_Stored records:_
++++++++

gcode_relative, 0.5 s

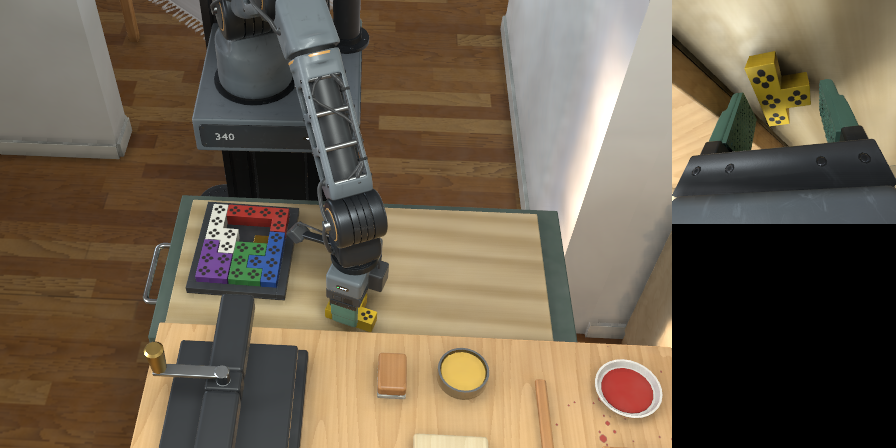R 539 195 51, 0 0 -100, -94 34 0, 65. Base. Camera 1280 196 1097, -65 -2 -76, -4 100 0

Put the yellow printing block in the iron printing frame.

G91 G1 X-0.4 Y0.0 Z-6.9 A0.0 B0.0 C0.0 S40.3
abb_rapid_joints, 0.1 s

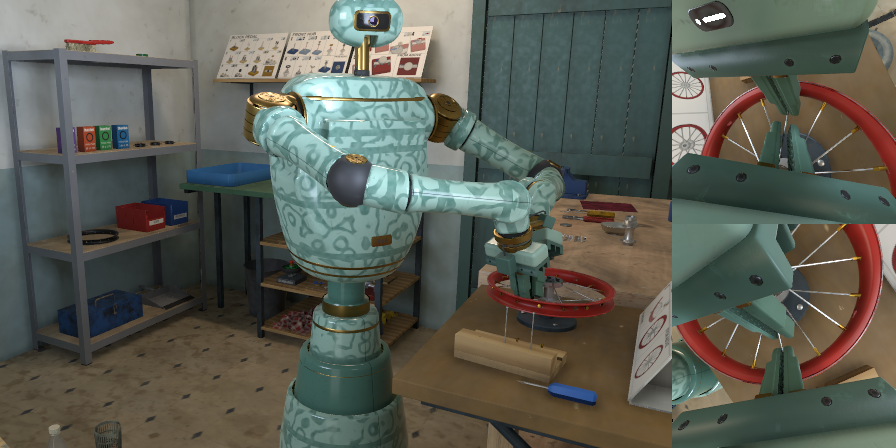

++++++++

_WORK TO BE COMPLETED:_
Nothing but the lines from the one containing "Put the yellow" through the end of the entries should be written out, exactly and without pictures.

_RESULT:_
Put the yellow printing block in the iron printing frame.

G91 G1 X-0.4 Y0.0 Z-6.9 A0.0 B0.0 C0.0 S40.3
abb_rapid_joints, 0.1 s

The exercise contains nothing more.